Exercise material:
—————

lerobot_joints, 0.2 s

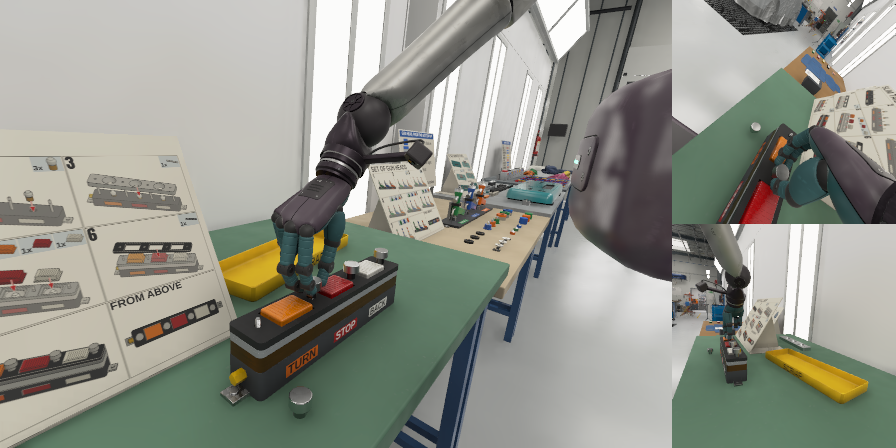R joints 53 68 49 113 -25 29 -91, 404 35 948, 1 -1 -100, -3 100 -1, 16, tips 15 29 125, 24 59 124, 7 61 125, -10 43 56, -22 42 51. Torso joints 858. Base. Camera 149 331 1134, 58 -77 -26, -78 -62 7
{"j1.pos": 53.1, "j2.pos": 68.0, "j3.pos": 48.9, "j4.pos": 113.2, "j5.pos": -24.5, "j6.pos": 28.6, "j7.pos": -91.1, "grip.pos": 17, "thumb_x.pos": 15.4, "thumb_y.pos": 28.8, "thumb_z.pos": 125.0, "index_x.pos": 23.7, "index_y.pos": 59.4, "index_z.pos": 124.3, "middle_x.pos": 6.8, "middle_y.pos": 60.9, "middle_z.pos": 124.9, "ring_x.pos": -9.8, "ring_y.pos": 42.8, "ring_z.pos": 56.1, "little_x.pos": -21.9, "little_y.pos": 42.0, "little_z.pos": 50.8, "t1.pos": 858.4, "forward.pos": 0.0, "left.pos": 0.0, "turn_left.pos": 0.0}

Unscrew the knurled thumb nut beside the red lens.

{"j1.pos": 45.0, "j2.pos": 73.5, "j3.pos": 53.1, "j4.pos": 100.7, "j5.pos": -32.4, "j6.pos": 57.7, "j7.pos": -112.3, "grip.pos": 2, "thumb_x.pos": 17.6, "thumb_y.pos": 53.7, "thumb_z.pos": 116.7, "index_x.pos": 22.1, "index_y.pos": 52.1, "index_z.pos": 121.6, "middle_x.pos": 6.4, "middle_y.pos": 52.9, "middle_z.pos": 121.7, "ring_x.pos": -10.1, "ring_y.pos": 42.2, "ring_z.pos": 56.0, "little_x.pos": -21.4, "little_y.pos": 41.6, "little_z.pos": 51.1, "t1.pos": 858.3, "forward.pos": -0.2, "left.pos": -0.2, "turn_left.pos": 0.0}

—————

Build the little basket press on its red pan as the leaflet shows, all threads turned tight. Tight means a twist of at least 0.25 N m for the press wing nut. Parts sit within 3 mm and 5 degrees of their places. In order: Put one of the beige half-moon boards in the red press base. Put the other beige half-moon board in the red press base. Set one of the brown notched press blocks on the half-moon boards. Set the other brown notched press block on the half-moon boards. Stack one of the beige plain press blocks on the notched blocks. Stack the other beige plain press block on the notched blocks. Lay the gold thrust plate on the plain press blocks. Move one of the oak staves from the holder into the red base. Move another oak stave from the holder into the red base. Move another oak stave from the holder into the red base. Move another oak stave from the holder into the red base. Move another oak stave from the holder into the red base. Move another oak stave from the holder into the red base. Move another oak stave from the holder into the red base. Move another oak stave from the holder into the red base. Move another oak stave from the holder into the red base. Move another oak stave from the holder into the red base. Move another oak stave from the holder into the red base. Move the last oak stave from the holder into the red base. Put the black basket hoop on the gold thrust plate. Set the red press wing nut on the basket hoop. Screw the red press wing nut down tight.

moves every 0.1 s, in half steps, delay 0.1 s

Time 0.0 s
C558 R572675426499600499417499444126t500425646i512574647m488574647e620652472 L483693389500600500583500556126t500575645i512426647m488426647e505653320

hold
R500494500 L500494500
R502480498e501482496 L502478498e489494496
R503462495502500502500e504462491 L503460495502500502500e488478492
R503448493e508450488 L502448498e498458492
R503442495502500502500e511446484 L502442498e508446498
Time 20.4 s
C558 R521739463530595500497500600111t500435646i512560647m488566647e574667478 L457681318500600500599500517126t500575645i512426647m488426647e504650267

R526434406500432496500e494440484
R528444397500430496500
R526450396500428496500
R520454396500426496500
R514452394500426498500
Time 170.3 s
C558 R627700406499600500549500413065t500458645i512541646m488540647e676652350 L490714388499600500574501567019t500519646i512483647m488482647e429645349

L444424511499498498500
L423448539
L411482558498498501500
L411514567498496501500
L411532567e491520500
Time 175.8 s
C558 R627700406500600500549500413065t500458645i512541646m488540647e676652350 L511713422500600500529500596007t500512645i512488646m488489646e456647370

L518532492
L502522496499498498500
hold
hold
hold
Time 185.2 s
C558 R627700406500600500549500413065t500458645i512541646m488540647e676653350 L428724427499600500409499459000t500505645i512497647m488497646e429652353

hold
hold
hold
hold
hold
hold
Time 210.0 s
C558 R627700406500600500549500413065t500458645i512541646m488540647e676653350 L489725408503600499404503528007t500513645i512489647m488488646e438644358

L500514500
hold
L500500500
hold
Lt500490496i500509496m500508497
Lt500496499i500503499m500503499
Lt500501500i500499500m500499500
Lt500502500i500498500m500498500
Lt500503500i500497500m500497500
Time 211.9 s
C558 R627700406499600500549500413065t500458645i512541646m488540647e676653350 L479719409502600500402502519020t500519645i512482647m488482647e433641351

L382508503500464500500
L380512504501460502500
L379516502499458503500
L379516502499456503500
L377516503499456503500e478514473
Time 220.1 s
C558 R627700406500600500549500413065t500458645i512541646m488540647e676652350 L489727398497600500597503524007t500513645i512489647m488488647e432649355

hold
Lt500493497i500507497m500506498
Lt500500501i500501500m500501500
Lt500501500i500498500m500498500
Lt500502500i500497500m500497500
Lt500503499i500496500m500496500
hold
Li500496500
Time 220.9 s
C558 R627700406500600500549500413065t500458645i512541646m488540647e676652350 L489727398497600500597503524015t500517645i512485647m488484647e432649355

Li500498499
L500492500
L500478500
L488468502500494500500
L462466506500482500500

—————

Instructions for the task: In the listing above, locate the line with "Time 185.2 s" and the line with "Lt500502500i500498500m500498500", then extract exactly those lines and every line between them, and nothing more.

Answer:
Time 185.2 s
C558 R627700406500600500549500413065t500458645i512541646m488540647e676653350 L428724427499600500409499459000t500505645i512497647m488497646e429652353

hold
hold
hold
hold
hold
hold
Time 210.0 s
C558 R627700406500600500549500413065t500458645i512541646m488540647e676653350 L489725408503600499404503528007t500513645i512489647m488488646e438644358

L500514500
hold
L500500500
hold
Lt500490496i500509496m500508497
Lt500496499i500503499m500503499
Lt500501500i500499500m500499500
Lt500502500i500498500m500498500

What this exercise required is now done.